An example of the execution code:

python3 main.py Psi -f pop_list.txt -t data_American -b 50 -n 200 -r Samoa Tonga -D 0.05 -d 2 -m True --rm_DA_files True

(Psi only) The program will first generate an aggregated population file if there are multiple reference population groups and the file name will contain the first two letters of each reference group capitalized. So for the example above, you can find a file SamTon.freq in the frequency data file directory. Then it will generate a file specifying the derived allele positions, which is named in the following format: psi_<aggr_name>_frq_<DAF>.txt.
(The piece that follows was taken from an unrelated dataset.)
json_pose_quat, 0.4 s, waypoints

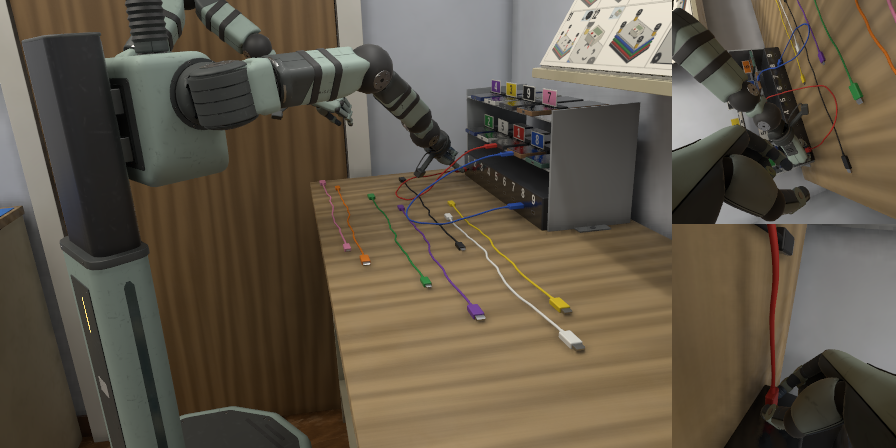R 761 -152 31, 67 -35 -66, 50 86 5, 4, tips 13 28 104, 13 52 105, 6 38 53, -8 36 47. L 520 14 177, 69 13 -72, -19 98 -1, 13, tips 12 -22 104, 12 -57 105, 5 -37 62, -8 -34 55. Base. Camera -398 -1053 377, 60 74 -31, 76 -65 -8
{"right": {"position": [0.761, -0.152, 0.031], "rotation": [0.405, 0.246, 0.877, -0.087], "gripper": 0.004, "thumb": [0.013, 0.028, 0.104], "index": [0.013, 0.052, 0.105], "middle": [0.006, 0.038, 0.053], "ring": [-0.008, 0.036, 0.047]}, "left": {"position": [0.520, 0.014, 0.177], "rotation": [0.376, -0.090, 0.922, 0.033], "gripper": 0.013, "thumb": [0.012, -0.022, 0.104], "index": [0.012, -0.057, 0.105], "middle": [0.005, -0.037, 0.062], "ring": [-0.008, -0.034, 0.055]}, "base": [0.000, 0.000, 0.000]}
The outputs of the given statistics are in the directory: path/to/dir/<pop_gen_stat>_output. The statistics matrix file, <pop_gen_stat>_mtx.csv, contains a matrix of the sample mean of the given statistics, where rows and columns represent pop_list1.txt and pop_list2.txt, respectively. The statistics output file, <pop_gen_stat>_stat.txt, contains a list of rows of outputs:

popA-popB, <pop_gen_stat>_mean, <pop_gen_stat>_SE, num_of_SNPs_used

NOTE: <pop_gen_stat>_mtx.csv is overwritten at each run, while <pop_gen_stat>_stat.txt uses appending format for each run.

Cite: Ioannidis, A. G., Blanco-Portillo, J., Sandoval, K., Hagelberg, E., Barberena-Jonas, C., Hill, A. V., ... & Moreno-Estrada, A. (2021). Paths and timings of the peopling of Polynesia inferred from genomic networks. Nature, 597(7877), 522-526.

Footnotes

  1. All pair example (complete graph): [A1, A2, A3] => A1A2, A1A3, A2A3, cross-match pair example (bipartite graph): [A1, A2], [B1, B2] => A1B1, A1B2, A2B1, A2B2. Heterozygosity only supports all pair example (1 population list file), whereas F4 only supports cross-match pair example (3 population list files, i.e., one reference population is specified and fixed). The rest statistics support both format.
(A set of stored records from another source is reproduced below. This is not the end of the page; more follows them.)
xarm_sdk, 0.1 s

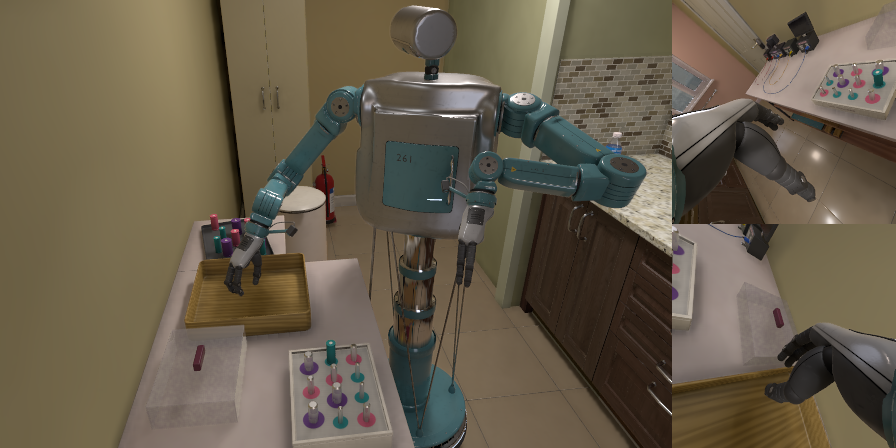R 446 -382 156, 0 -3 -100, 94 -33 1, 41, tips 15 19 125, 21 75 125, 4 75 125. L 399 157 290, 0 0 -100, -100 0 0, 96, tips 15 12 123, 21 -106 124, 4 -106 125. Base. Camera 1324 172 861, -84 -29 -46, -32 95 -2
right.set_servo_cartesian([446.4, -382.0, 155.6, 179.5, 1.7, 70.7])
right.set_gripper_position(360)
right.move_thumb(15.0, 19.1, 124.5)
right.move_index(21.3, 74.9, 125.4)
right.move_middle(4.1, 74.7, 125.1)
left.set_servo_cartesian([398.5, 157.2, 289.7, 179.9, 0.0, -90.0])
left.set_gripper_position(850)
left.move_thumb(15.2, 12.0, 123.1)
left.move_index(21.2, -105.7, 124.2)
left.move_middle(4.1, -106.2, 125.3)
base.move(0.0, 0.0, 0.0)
  2. In the file directory, there should be frequency files named as <pop>.freq, for example, Samoa.freq, which has the first line denoting the column names of the csv data file (comma-separated format) - CHR, SNP, A1, A2, MAF, NCHROBS, MAF_MSK, NCHROBS_MSK: "CHROM_IDX" - chromosome ID "SNP" - SNP physical position "A1" - alternative allele "A2" - reference allele "MAF" - alternative allele frequency "NCHROBS" - total allele observations "MAF_MSK" - alternative allele frequency with ancestry-masked SNP data "NCHROBS_MSK" - total allele observations with ancestry-masked SNP data

  3. When DAF=0.5, the Psi computation will have no polarization.

  4. Beware that a valid downsampling size should be less than the minimum number of observations for the population groups passed into the statistics.